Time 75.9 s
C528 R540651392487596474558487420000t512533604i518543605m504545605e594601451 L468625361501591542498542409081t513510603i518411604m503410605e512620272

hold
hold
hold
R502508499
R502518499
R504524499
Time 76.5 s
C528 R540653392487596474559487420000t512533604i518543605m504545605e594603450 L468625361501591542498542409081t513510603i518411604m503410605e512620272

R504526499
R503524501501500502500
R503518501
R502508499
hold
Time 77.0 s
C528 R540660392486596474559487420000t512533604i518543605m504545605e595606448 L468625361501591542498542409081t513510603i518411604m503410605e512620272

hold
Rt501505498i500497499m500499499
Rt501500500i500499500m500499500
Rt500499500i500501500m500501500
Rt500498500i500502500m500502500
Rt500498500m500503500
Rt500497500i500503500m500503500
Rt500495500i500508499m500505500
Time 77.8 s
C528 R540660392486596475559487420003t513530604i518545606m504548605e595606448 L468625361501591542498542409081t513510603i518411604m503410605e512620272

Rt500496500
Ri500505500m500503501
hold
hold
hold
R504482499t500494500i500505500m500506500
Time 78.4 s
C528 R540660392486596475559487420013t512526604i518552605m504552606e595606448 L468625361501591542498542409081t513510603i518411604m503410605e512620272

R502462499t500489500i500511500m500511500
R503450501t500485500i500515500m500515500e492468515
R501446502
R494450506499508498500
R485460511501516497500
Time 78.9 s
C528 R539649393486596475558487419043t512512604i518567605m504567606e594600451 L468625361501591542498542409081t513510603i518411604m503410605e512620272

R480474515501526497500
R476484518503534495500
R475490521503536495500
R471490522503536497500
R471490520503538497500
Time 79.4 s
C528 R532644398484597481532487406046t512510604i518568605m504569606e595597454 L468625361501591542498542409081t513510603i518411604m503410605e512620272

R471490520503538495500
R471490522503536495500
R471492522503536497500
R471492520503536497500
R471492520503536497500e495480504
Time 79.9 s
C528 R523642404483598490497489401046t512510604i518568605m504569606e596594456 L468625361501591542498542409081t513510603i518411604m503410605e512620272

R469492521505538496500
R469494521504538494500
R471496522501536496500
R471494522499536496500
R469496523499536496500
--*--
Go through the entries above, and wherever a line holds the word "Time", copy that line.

Time 75.9 s
Time 76.5 s
Time 77.0 s
Time 77.8 s
Time 78.4 s
Time 78.9 s
Time 79.4 s
Time 79.9 s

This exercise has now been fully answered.